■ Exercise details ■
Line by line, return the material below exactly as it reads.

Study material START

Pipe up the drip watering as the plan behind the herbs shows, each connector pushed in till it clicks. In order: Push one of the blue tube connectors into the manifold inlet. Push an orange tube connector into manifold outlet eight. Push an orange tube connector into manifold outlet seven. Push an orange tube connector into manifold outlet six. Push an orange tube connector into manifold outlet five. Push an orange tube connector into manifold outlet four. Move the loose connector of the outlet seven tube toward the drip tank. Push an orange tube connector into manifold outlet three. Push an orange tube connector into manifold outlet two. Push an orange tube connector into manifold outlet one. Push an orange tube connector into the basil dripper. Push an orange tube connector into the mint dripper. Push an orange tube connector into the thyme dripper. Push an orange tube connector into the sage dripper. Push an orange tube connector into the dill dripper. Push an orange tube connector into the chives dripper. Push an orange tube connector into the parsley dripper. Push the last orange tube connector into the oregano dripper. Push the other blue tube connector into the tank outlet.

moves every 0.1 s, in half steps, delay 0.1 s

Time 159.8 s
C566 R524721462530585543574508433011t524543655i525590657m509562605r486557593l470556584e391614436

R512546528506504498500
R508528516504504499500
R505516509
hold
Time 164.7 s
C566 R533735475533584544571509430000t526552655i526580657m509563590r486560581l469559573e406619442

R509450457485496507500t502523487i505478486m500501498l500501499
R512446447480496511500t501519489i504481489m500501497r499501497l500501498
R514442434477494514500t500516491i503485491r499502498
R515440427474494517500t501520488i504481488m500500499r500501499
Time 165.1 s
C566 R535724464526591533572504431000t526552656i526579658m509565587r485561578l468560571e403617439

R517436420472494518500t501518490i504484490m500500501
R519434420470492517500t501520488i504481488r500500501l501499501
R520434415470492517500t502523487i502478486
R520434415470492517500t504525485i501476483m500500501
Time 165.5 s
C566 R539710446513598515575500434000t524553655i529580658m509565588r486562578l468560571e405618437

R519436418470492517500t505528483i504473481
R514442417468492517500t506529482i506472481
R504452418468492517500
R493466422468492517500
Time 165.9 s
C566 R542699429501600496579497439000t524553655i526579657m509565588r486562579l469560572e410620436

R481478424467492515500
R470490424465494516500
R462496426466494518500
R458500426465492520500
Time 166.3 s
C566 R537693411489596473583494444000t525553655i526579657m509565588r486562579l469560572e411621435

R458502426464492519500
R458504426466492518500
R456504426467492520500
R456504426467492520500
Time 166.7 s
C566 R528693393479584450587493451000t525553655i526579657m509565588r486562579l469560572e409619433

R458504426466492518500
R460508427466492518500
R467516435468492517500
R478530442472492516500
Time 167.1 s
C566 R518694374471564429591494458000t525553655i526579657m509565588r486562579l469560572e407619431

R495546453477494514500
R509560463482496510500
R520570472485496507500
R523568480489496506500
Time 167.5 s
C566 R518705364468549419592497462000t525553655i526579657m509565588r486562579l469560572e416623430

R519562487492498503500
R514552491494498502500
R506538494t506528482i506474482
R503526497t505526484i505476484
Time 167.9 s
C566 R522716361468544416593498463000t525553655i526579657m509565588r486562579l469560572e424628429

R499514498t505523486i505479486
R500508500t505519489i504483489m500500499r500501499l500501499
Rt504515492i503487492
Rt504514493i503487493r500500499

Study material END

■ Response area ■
Pipe up the drip watering as the plan behind the herbs shows, each connector pushed in till it clicks. In order: Push one of the blue tube connectors into the manifold inlet. Push an orange tube connector into manifold outlet eight. Push an orange tube connector into manifold outlet seven. Push an orange tube connector into manifold outlet six. Push an orange tube connector into manifold outlet five. Push an orange tube connector into manifold outlet four. Move the loose connector of the outlet seven tube toward the drip tank. Push an orange tube connector into manifold outlet three. Push an orange tube connector into manifold outlet two. Push an orange tube connector into manifold outlet one. Push an orange tube connector into the basil dripper. Push an orange tube connector into the mint dripper. Push an orange tube connector into the thyme dripper. Push an orange tube connector into the sage dripper. Push an orange tube connector into the dill dripper. Push an orange tube connector into the chives dripper. Push an orange tube connector into the parsley dripper. Push the last orange tube connector into the oregano dripper. Push the other blue tube connector into the tank outlet.

moves every 0.1 s, in half steps, delay 0.1 s

Time 159.8 s
C566 R524721462530585543574508433011t524543655i525590657m509562605r486557593l470556584e391614436

R512546528506504498500
R508528516504504499500
R505516509
hold
Time 164.7 s
C566 R533735475533584544571509430000t526552655i526580657m509563590r486560581l469559573e406619442

R509450457485496507500t502523487i505478486m500501498l500501499
R512446447480496511500t501519489i504481489m500501497r499501497l500501498
R514442434477494514500t500516491i503485491r499502498
R515440427474494517500t501520488i504481488m500500499r500501499
Time 165.1 s
C566 R535724464526591533572504431000t526552656i526579658m509565587r485561578l468560571e403617439

R517436420472494518500t501518490i504484490m500500501
R519434420470492517500t501520488i504481488r500500501l501499501
R520434415470492517500t502523487i502478486
R520434415470492517500t504525485i501476483m500500501
Time 165.5 s
C566 R539710446513598515575500434000t524553655i529580658m509565588r486562578l468560571e405618437

R519436418470492517500t505528483i504473481
R514442417468492517500t506529482i506472481
R504452418468492517500
R493466422468492517500
Time 165.9 s
C566 R542699429501600496579497439000t524553655i526579657m509565588r486562579l469560572e410620436

R481478424467492515500
R470490424465494516500
R462496426466494518500
R458500426465492520500
Time 166.3 s
C566 R537693411489596473583494444000t525553655i526579657m509565588r486562579l469560572e411621435

R458502426464492519500
R458504426466492518500
R456504426467492520500
R456504426467492520500
Time 166.7 s
C566 R528693393479584450587493451000t525553655i526579657m509565588r486562579l469560572e409619433

R458504426466492518500
R460508427466492518500
R467516435468492517500
R478530442472492516500
Time 167.1 s
C566 R518694374471564429591494458000t525553655i526579657m509565588r486562579l469560572e407619431

R495546453477494514500
R509560463482496510500
R520570472485496507500
R523568480489496506500
Time 167.5 s
C566 R518705364468549419592497462000t525553655i526579657m509565588r486562579l469560572e416623430

R519562487492498503500
R514552491494498502500
R506538494t506528482i506474482
R503526497t505526484i505476484
Time 167.9 s
C566 R522716361468544416593498463000t525553655i526579657m509565588r486562579l469560572e424628429

R499514498t505523486i505479486
R500508500t505519489i504483489m500500499r500501499l500501499
Rt504515492i503487492
Rt504514493i503487493r500500499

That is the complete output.